数日間は、抜歯した部位を出来るだけ刺激しないような方法で歯磨きを行いましょう。
歯磨き粉の選び方
研磨剤不使用の歯磨き粉が最適
抜歯後の傷口は非常にデリケートなため、研磨剤が含まれていない歯磨き粉を使用することで、刺激を最小限に抑えることができます。
抗菌成分を含む歯磨き粉が役立つ
抗菌成分を含む歯磨き粉を使用することで、感染リスクを減らし、口内の清潔を保つことが可能です。
食事と歯磨きの関係
抜歯後は食事内容も重要です。抜歯から数日間は抜歯した部位で噛まないように気を付けながら、柔らかくて栄養価の高い食事を心掛けましょう。
食後の歯磨き
食後30分を過ぎたら、優しく歯を磨きましょう。抜歯後の穴に食べ物が詰まりやすくなっていますが、舌や指であまり触らないようにしましょう。抜歯後数日間は強いうがいは厳禁です。穴に入ってしまった食べ物のカスは、そのまま放置しても知らない間に取れていることが多いです。
セルフケアとプロケア
抜歯後の回復の状況を見てもらうためにも、定期的に歯科健診を受けましょう。抜歯後数日間は、抜歯した部分の傷が気になって他の歯も磨きにくい状態だと思います。虫歯や歯周病にならないように、セルフケアとプロケアの両輪でお口の中を清潔に保ちましょう。
抜歯後の穴に食べ物が詰まったときはどうする?
食べ物のカスが、歯を抜いたときにできる穴(抜歯窩)に詰まることがあります。その際に、指で取ろうとしたり、つまようじで掻きだして取ろうとしたりするのは避けましょう。歯ブラシで取ろうとするのも同様です。
指についている雑菌、つまようじや歯ブラシの刺激によって、化膿する恐れがあります。穴は内側から徐々に傷が癒えていくため、食べ物のカスが閉じ込められた状態で傷口はふさがりません。

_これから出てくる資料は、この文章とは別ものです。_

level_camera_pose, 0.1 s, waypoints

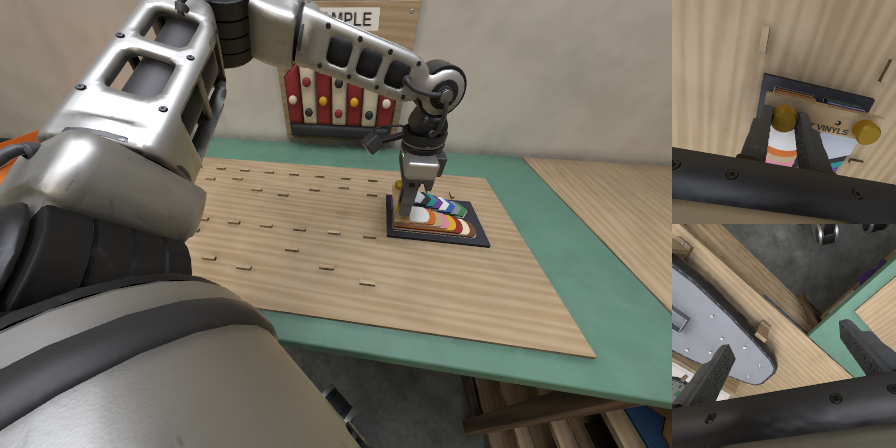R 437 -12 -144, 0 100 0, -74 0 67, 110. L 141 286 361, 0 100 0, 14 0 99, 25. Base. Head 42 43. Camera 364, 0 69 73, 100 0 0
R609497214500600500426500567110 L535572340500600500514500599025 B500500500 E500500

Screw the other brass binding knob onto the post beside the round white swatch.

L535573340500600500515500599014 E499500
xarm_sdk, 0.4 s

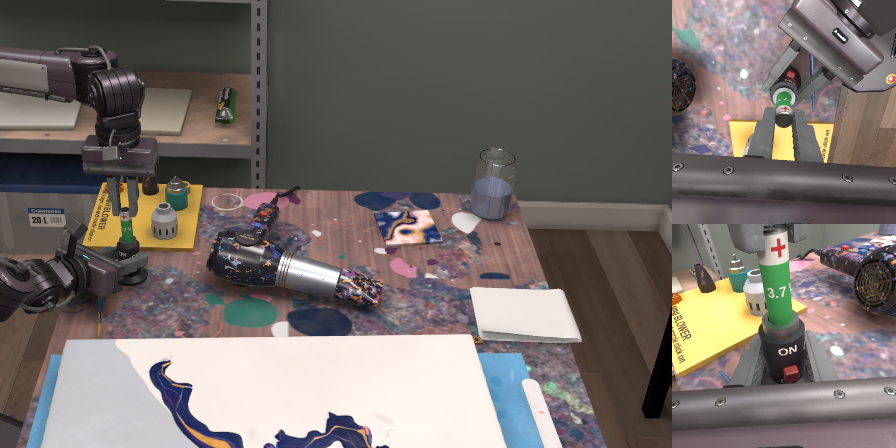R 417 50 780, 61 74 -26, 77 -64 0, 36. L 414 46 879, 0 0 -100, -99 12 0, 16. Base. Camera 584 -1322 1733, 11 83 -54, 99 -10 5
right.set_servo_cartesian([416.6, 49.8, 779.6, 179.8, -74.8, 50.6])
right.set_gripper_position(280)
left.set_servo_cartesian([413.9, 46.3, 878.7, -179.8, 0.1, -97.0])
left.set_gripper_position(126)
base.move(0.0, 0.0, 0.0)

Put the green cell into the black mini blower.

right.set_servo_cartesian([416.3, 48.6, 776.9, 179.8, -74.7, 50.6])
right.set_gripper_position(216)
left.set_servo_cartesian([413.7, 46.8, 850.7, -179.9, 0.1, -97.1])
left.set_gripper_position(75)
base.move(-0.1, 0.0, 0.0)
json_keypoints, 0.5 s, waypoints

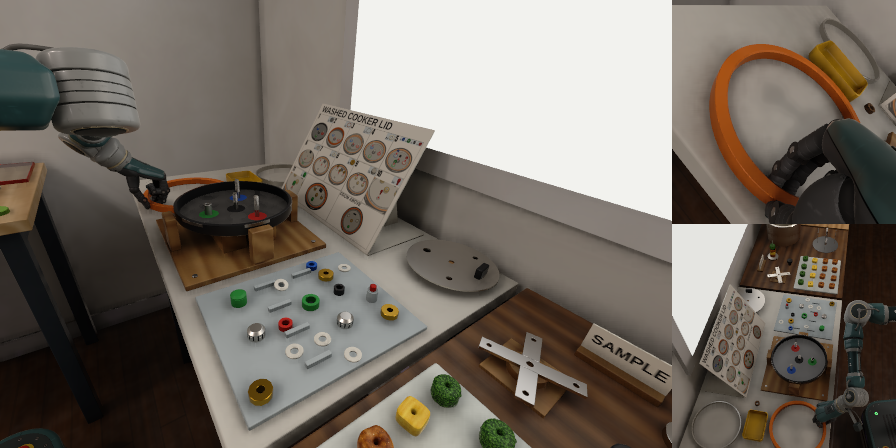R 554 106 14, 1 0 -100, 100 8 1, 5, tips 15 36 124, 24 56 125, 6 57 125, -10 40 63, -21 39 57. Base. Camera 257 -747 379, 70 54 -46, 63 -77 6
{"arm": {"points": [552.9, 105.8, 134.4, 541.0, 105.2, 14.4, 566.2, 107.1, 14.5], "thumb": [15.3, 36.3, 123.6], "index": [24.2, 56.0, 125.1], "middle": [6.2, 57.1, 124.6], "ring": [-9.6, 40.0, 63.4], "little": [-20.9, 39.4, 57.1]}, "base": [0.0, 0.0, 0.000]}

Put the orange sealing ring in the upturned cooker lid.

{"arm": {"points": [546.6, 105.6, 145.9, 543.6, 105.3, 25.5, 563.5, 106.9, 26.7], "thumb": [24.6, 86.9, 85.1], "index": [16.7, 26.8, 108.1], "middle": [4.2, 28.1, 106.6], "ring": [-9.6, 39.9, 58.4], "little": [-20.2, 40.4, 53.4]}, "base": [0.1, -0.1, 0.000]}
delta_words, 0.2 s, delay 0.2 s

放置するのが最適ですが、どうしても気になる場合は、優しくうがいをして取り除きましょう。
抜歯後のケアと喫煙との関係
喫煙は抜歯後の傷の治りを遅らせる原因の一つとなります。タバコの煙に含まれる有害物質は血液循環を悪化させ、傷口の治癒過程を妨げます。
タバコに含まれる有害物質と身体への影響
- ニコチン・・血管を収縮させて血液の流れを悪くするため、傷が治りにくくなります。
- タール・・多くの発がん性物質を含んでいます。
- 一酸化炭素:組織への酸素の運搬を妨げて歯茎が酸欠状態になって、免疫力が低下することで感染が起こりやすくなります。

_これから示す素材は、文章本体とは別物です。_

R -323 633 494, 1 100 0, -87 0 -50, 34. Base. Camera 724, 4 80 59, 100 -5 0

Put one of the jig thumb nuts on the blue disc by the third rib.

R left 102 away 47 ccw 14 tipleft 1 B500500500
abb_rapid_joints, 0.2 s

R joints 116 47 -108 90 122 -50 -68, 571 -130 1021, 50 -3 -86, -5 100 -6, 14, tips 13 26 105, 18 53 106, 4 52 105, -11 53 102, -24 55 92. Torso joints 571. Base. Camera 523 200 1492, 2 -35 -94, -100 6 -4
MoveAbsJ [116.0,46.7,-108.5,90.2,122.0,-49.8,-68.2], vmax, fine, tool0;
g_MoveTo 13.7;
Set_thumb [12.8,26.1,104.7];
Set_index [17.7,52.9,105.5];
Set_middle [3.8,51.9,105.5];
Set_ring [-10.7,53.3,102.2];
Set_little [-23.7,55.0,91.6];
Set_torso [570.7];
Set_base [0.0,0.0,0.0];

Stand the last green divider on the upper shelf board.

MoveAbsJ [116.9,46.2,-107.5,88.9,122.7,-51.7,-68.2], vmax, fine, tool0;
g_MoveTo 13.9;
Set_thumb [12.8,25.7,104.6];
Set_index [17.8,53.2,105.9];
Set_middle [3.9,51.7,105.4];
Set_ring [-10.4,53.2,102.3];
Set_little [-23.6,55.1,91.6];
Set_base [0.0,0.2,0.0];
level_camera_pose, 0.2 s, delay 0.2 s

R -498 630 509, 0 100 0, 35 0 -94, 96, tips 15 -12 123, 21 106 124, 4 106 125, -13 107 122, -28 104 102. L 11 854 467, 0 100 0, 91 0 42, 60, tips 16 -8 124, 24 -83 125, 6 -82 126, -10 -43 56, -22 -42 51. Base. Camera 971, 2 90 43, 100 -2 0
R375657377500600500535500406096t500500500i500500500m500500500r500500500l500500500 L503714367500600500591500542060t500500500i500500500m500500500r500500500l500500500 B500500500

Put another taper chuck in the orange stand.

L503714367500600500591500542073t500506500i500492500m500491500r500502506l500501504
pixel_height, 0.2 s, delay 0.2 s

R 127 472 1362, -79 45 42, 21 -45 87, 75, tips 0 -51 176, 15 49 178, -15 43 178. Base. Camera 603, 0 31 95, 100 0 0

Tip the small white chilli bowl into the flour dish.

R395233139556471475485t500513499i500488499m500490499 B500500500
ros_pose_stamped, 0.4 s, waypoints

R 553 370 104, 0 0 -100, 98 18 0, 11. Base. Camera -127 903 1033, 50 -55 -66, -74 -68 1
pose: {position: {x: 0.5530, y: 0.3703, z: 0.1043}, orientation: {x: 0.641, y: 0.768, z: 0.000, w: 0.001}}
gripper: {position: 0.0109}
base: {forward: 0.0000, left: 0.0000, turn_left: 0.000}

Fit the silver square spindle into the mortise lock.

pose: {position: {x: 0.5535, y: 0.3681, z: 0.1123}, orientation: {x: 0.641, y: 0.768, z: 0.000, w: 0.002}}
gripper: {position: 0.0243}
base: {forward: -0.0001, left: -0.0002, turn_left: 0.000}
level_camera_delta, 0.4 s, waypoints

喫煙によって傷が治りにくくなるため、抜歯後は、できるだけ喫煙を控えるようにしましょう。禁煙は一時的なものでなく、長期的な健康のためにも継続することが望ましいです。
まとめ
抜歯後は、歯茎の傷を安静に保ち、強いうがいをしないように心がけることが大切です。歯磨きの際は、歯ブラシが傷口に触れないように気を付けながら、最後に水で流す時もそっと行います。傷口が落ち着くまでは、やわらかくて栄養価の高い食べ物を摂取するようにして、回復を促しましょう。